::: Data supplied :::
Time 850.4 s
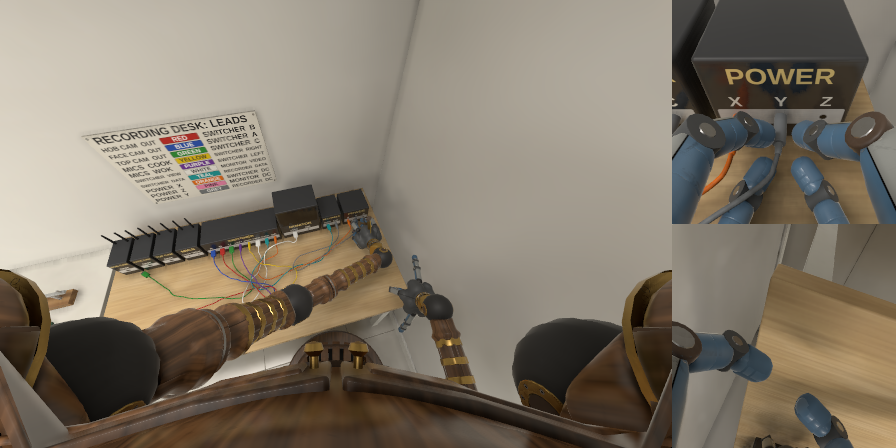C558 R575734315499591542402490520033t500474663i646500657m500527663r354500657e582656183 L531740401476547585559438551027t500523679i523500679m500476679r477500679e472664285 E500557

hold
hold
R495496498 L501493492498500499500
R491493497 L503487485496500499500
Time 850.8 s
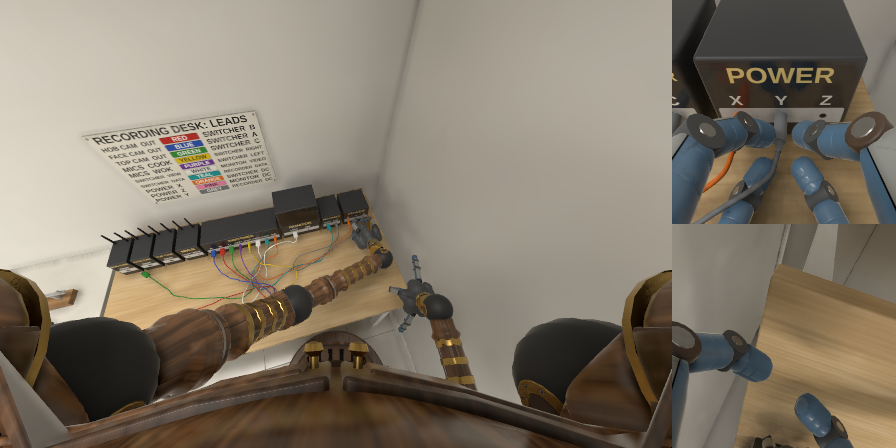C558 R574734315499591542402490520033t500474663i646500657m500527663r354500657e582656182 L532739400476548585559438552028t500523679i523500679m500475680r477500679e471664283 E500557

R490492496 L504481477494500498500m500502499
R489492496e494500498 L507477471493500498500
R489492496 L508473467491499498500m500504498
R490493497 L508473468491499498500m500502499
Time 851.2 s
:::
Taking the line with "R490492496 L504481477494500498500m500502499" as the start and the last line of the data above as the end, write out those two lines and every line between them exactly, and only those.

R490492496 L504481477494500498500m500502499
R489492496e494500498 L507477471493500498500
R489492496 L508473467491499498500m500504498
R490493497 L508473468491499498500m500502499
Time 851.2 s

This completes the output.